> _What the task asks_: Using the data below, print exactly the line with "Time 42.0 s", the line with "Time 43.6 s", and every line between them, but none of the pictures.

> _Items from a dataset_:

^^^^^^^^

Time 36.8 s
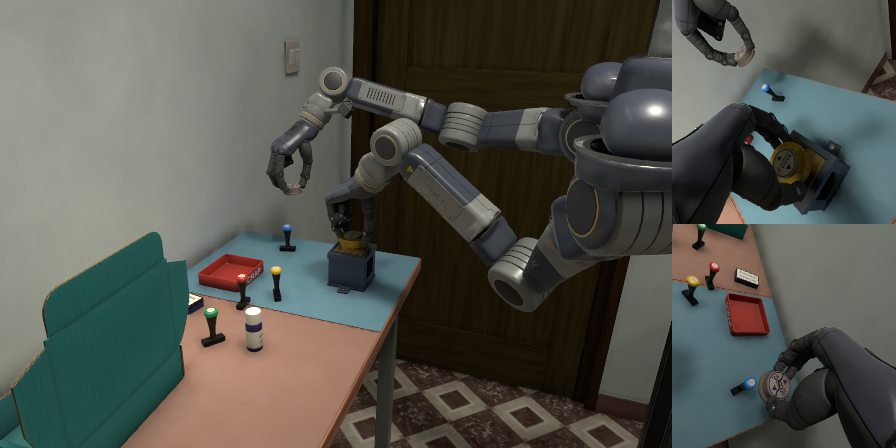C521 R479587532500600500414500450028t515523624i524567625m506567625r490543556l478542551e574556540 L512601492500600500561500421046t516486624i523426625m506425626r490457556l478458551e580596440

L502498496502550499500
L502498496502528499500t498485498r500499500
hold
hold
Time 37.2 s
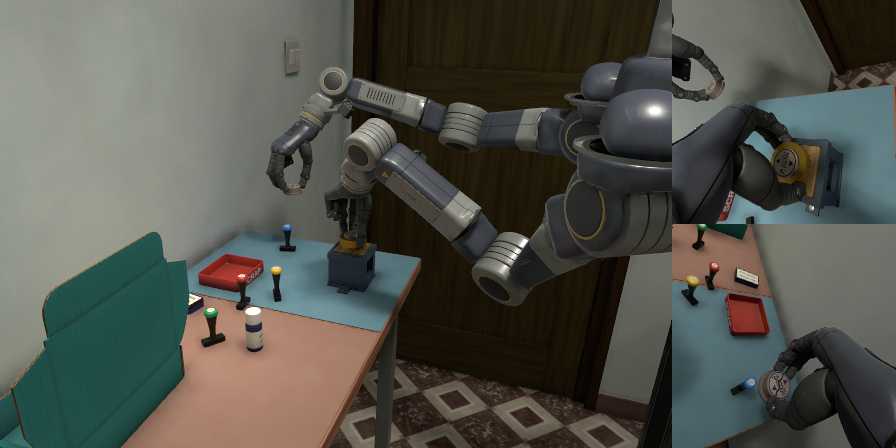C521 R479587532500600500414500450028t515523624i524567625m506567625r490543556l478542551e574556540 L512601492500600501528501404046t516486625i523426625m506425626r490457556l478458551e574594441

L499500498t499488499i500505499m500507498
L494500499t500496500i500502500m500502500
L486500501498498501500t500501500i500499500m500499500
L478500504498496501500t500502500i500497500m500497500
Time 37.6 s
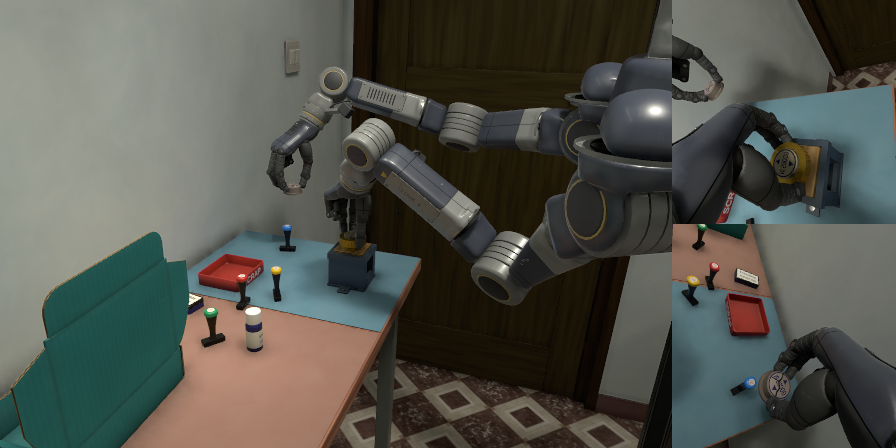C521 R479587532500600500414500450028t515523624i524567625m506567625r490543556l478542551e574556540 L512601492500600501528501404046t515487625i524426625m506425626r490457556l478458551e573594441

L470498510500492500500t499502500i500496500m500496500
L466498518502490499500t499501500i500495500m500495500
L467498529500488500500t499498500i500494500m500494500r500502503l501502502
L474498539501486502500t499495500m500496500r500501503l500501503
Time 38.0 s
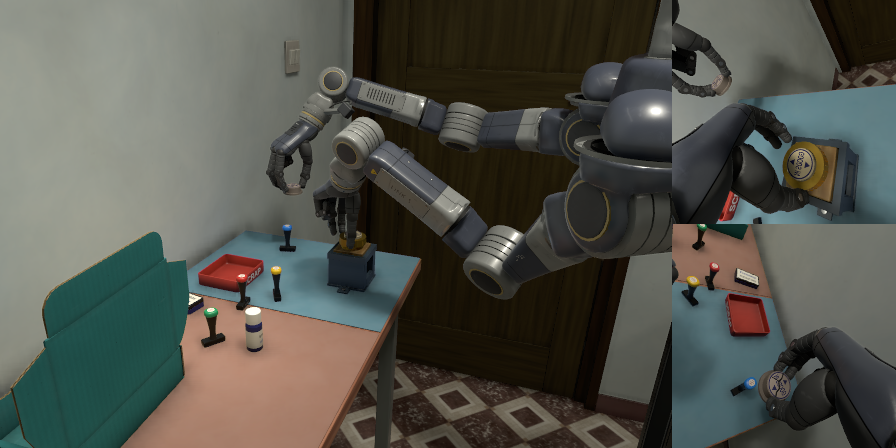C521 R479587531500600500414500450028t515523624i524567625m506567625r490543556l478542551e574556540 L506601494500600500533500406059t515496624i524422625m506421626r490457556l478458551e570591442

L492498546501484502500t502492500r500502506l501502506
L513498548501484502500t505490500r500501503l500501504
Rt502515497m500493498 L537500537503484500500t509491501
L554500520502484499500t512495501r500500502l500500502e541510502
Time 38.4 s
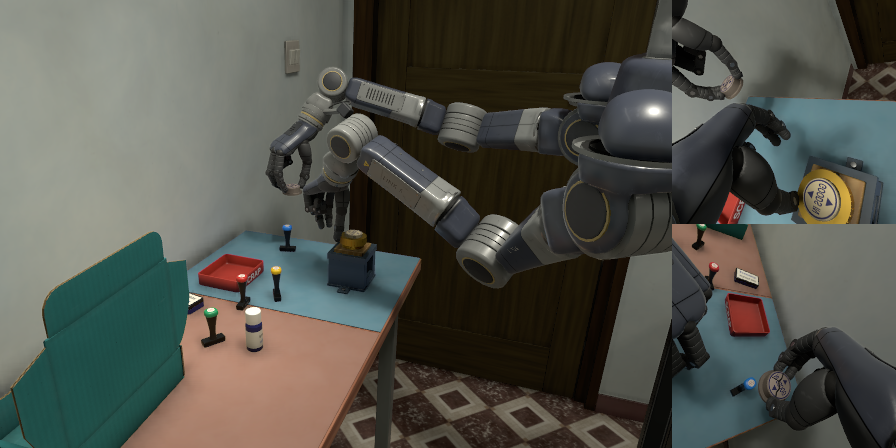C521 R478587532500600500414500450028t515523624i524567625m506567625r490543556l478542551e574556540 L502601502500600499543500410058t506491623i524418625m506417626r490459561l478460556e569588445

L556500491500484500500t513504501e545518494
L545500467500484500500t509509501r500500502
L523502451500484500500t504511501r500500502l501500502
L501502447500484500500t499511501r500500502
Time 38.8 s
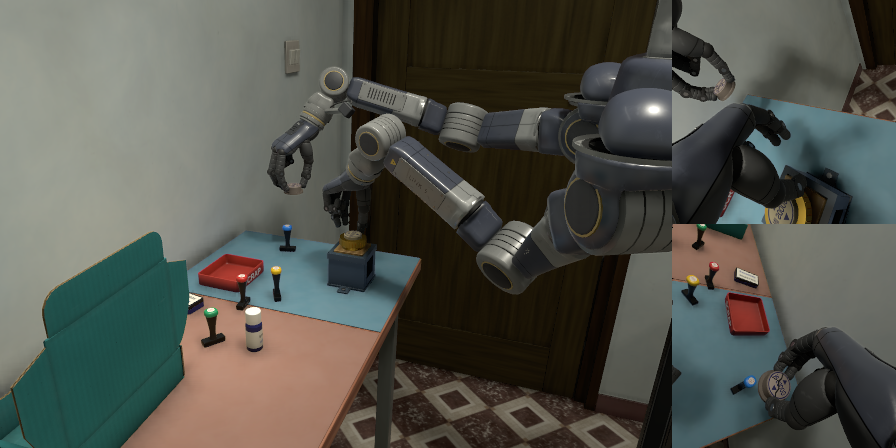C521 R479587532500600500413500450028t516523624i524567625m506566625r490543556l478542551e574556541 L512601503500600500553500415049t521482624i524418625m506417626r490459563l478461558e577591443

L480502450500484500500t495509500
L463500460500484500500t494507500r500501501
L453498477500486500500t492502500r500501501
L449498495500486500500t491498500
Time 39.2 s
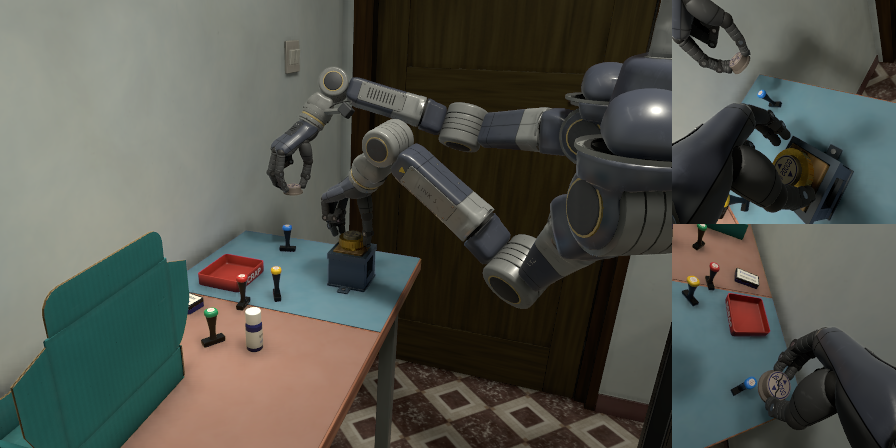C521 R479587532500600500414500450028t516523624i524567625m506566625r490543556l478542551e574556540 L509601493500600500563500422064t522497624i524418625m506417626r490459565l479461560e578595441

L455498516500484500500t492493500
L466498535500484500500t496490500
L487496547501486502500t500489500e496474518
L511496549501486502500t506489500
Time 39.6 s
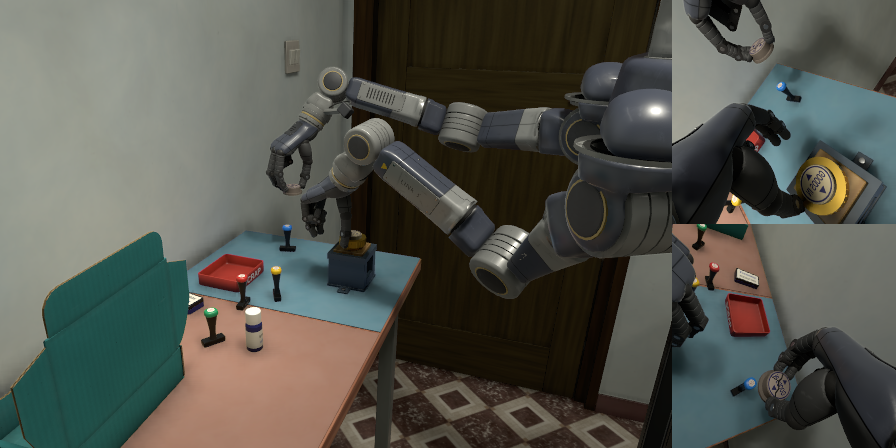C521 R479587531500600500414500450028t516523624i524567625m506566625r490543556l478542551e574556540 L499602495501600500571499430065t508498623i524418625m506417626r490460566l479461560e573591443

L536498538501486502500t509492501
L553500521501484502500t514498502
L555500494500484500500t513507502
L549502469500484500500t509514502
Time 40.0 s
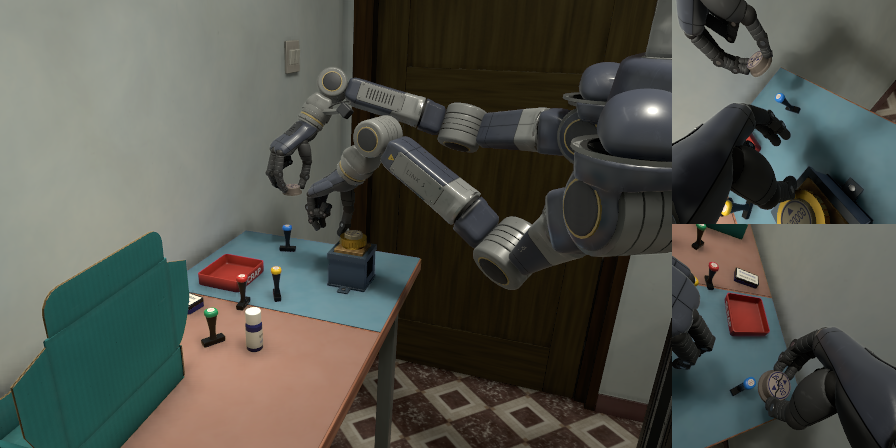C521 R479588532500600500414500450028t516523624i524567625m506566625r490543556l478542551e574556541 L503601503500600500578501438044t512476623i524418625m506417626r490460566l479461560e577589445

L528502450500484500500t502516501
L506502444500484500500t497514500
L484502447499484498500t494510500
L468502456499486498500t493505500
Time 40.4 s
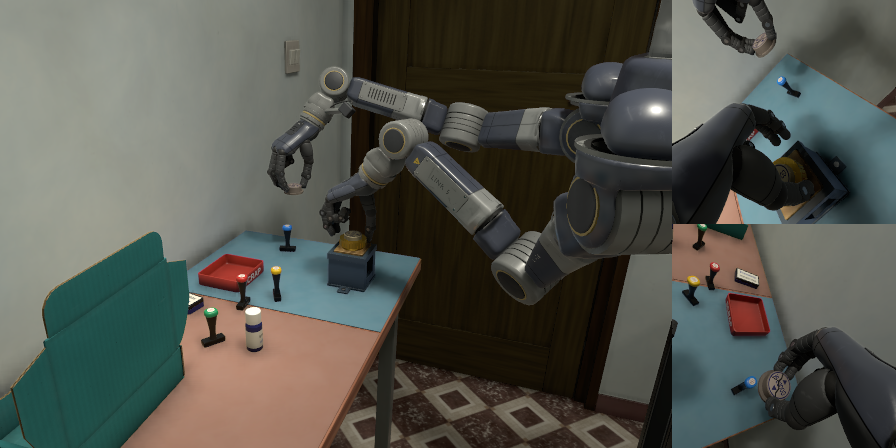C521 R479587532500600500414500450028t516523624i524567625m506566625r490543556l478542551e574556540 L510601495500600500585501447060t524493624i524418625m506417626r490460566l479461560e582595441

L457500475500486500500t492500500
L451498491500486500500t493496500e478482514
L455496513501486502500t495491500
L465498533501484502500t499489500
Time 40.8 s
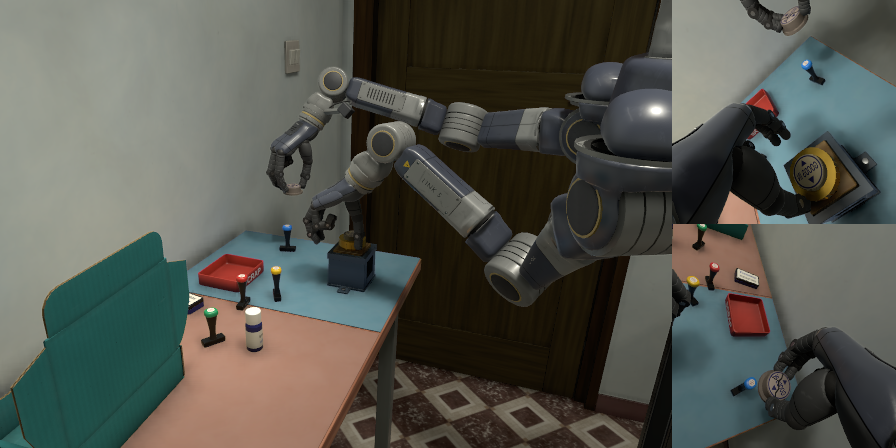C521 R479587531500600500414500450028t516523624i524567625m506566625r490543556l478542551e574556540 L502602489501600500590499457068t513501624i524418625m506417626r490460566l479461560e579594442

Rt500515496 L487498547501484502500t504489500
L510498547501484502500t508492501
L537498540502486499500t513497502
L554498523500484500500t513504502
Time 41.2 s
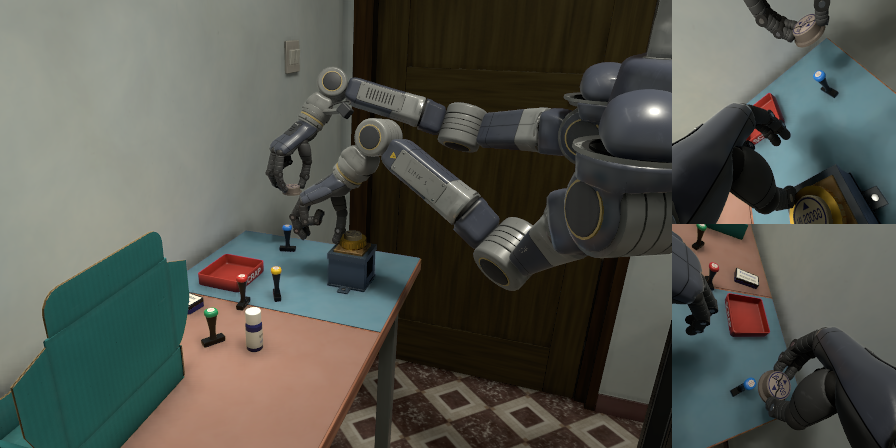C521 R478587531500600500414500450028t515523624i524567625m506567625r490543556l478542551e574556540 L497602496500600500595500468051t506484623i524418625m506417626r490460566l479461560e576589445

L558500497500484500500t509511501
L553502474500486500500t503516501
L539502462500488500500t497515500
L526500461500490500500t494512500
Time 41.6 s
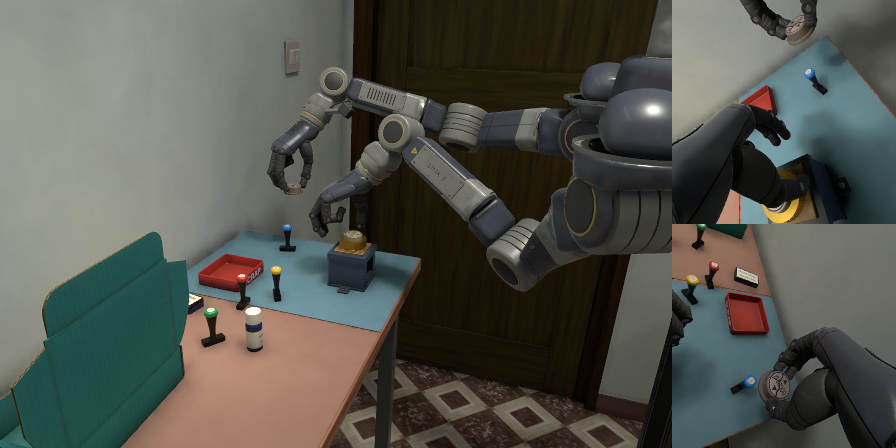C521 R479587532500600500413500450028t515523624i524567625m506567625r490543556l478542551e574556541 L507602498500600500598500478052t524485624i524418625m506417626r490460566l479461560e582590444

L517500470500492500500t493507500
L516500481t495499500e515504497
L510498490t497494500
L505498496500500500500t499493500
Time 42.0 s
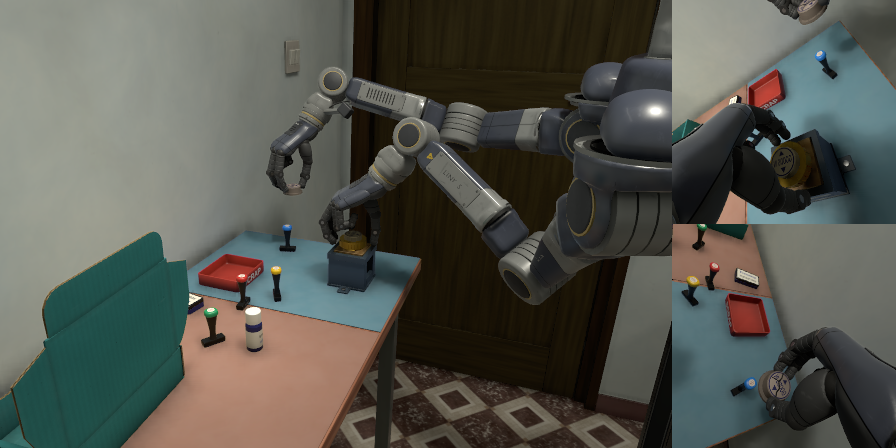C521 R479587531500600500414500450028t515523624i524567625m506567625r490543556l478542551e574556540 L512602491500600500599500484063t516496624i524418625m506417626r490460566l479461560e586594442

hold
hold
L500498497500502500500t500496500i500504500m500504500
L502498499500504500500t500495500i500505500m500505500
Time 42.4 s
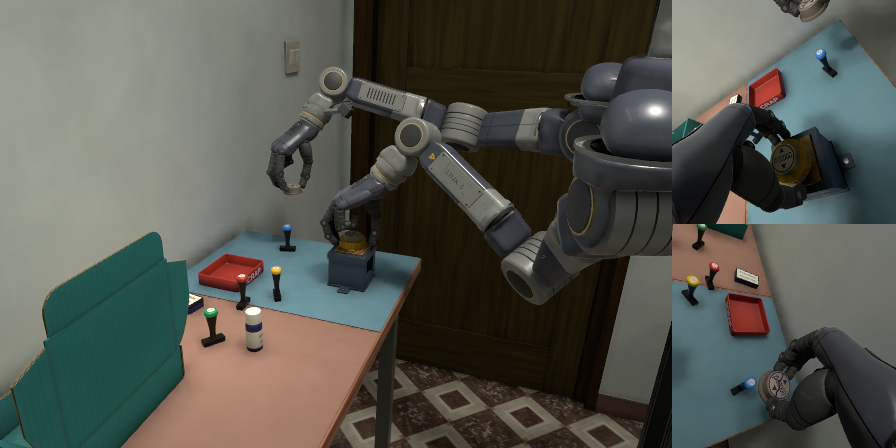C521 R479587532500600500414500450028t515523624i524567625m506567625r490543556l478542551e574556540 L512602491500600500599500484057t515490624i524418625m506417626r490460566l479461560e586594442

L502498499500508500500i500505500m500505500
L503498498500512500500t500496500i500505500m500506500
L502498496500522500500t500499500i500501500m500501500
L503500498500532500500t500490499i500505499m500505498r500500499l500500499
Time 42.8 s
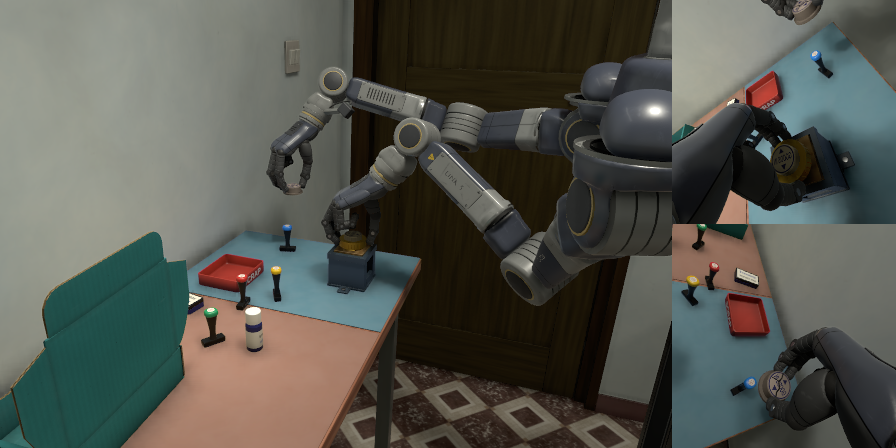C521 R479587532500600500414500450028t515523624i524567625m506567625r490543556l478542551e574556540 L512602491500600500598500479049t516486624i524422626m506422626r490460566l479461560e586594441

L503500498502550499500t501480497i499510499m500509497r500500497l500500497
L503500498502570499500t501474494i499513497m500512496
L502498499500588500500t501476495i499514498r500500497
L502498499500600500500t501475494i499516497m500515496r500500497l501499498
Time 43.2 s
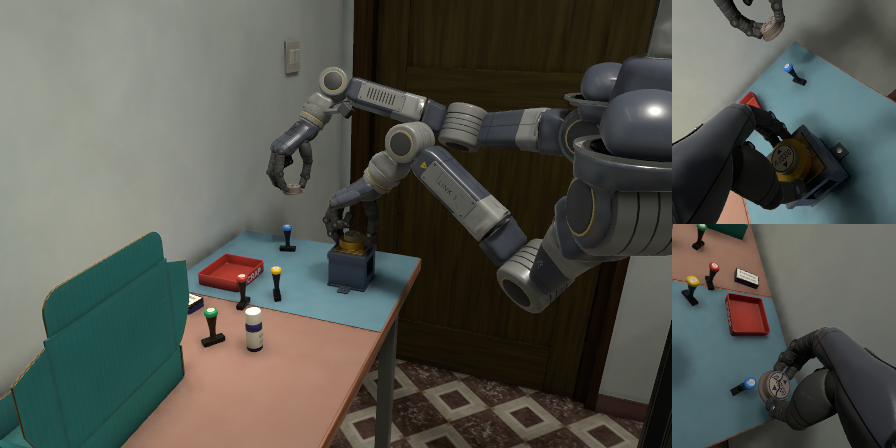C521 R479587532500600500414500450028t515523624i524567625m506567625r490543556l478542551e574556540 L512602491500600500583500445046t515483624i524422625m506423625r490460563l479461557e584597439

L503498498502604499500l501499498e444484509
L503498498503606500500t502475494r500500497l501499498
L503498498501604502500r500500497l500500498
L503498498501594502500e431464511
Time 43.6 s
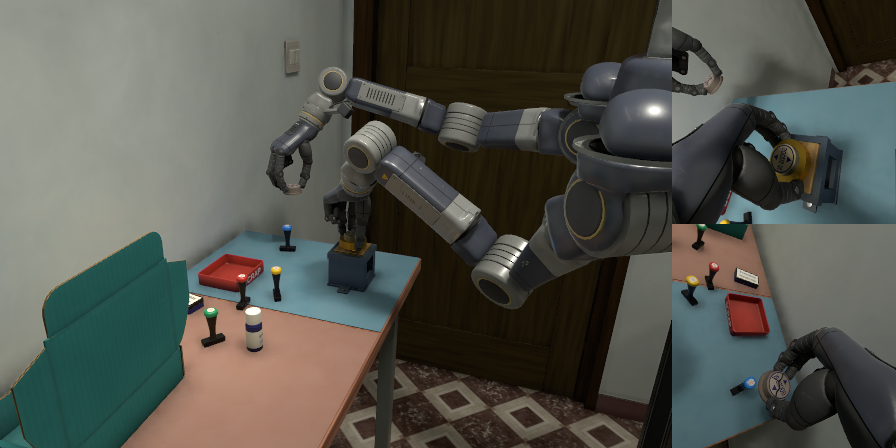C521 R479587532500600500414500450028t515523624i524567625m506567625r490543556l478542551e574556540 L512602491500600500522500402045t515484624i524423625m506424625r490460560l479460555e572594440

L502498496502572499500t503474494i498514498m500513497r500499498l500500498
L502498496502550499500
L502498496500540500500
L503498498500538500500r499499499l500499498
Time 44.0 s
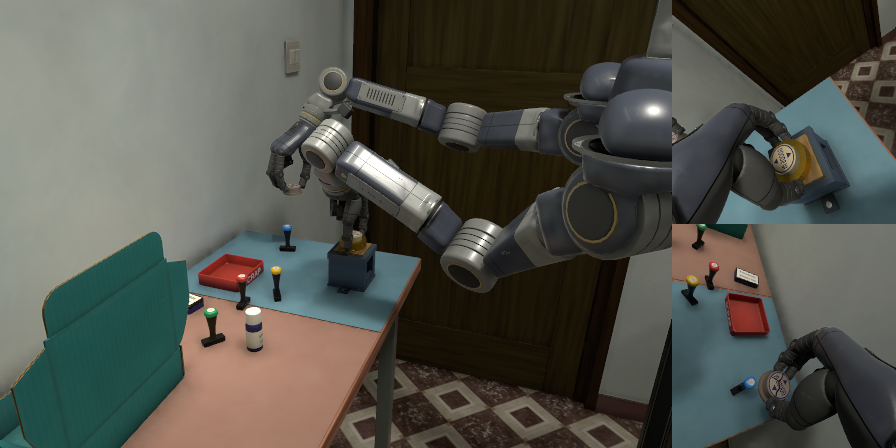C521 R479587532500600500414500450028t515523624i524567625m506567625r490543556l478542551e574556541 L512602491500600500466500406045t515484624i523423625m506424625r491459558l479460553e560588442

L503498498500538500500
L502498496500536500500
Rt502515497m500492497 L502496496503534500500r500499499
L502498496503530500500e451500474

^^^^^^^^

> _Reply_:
Time 42.0 s
C521 R479587531500600500414500450028t515523624i524567625m506567625r490543556l478542551e574556540 L512602491500600500599500484063t516496624i524418625m506417626r490460566l479461560e586594442

hold
hold
L500498497500502500500t500496500i500504500m500504500
L502498499500504500500t500495500i500505500m500505500
Time 42.4 s
C521 R479587532500600500414500450028t515523624i524567625m506567625r490543556l478542551e574556540 L512602491500600500599500484057t515490624i524418625m506417626r490460566l479461560e586594442

L502498499500508500500i500505500m500505500
L503498498500512500500t500496500i500505500m500506500
L502498496500522500500t500499500i500501500m500501500
L503500498500532500500t500490499i500505499m500505498r500500499l500500499
Time 42.8 s
C521 R479587532500600500414500450028t515523624i524567625m506567625r490543556l478542551e574556540 L512602491500600500598500479049t516486624i524422626m506422626r490460566l479461560e586594441

L503500498502550499500t501480497i499510499m500509497r500500497l500500497
L503500498502570499500t501474494i499513497m500512496
L502498499500588500500t501476495i499514498r500500497
L502498499500600500500t501475494i499516497m500515496r500500497l501499498
Time 43.2 s
C521 R479587532500600500414500450028t515523624i524567625m506567625r490543556l478542551e574556540 L512602491500600500583500445046t515483624i524422625m506423625r490460563l479461557e584597439

L503498498502604499500l501499498e444484509
L503498498503606500500t502475494r500500497l501499498
L503498498501604502500r500500497l500500498
L503498498501594502500e431464511
Time 43.6 s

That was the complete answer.